Что касается перенесения декоративных эффектов, присущих одному виду (в данном случае – декоративно-прикладному искусству) в вид другой (живопись), то эта практика давно известна в истории мирового искусства. Достаточно вспомнить средневековую книжную миниатюру, активно использовавшую в языке графики иллюзорные имитации перегородчатых эмалей, скани, тисненой кожи, резьбы по дереву и камню, архитектурного готического декора и, наконец, витража. Что, безусловно, способствовало усилению художественной выразительности и появлению самобытной стилистики. Или взять знаменитую японскую ксилографию, которая была освоена позднее, чем живопись на свитках. Неповторимая гибкая линия и очерчиваемое ею текучее цветовое пятно гравюры происходят от упругого движения кисти по бумаге и шелку.

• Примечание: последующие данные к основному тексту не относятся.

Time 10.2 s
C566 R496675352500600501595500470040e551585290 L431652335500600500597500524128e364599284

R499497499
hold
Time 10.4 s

Холсты Каркусова вовсе не имитируют шпалеры или другие произведения прикладного искусства. Они просто вызывают ассоциации с ними, ни в коей мере не претендуя на их замену. И что бы не говорили сторонники «чистоты» внутривидового языка, еще у Борисова- Мусатова и Пауля Клее можно обнаружить привнесение черт гобеленовых композиций в станковую живопись.

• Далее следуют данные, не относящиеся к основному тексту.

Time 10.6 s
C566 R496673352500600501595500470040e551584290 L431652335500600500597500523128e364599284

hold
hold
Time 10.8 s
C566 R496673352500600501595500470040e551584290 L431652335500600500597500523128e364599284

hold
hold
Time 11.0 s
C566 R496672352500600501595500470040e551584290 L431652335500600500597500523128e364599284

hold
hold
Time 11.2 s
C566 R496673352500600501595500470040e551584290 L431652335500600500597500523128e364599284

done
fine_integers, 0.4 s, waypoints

Среди произведений художника есть картины, которые представляют живописные имитации уплощенного барельефа. Речь не идет о реальных выпуклостях на холсте. Он классически остается плоским. Иллюзия барельефа достигается живописными средствами и, даже скорее, – намекается, хотя пластическое решение доминирует над цветовым («Красный натюрморт», «Сон», «Натюрморт с камнями»). Эти работы – свидетельство того, что Роберт Каркусов, являясь автором солидного числа разнообразных произведений, пребывает в постоянном поиске новых художественных приемов, тем и жанров. Во вселенной его живописи живут стихии неба с птицами, воды с отражениями, земли с ее скалами и камнями, огня и металла, воплощенных в колорите и, конечно, дерева, которое является знаковым образом, магическим именем, обозначающим незримого персонажа – человека.
Главное достоинство живописи этого художника – музыкальность цвета и ритма.

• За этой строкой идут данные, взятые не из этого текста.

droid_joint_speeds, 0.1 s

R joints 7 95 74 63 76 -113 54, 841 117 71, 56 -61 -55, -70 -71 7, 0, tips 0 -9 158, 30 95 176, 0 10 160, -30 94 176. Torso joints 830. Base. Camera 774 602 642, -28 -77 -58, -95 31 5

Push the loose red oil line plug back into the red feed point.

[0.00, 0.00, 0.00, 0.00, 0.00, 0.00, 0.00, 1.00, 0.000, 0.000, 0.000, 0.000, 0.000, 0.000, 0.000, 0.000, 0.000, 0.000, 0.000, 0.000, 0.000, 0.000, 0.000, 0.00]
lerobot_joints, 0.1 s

Зритель, наделенный развитым синестетическим восприятием, сразу услышит и почувствует ее особую музыкальную драматургию. Цветовое и ритмическое звучание визуальной формы, созданной Каркусовым, провоцирует множество богатых, чувственных переживаний, которые невозможно выразить словами.
В одних работах художник узнается сразу, но есть и такие, которые представляют его как автора совсем неизвестного. И завораживающая музыка его «гобеленовой» живописи – только одна из многих сторон его творчества.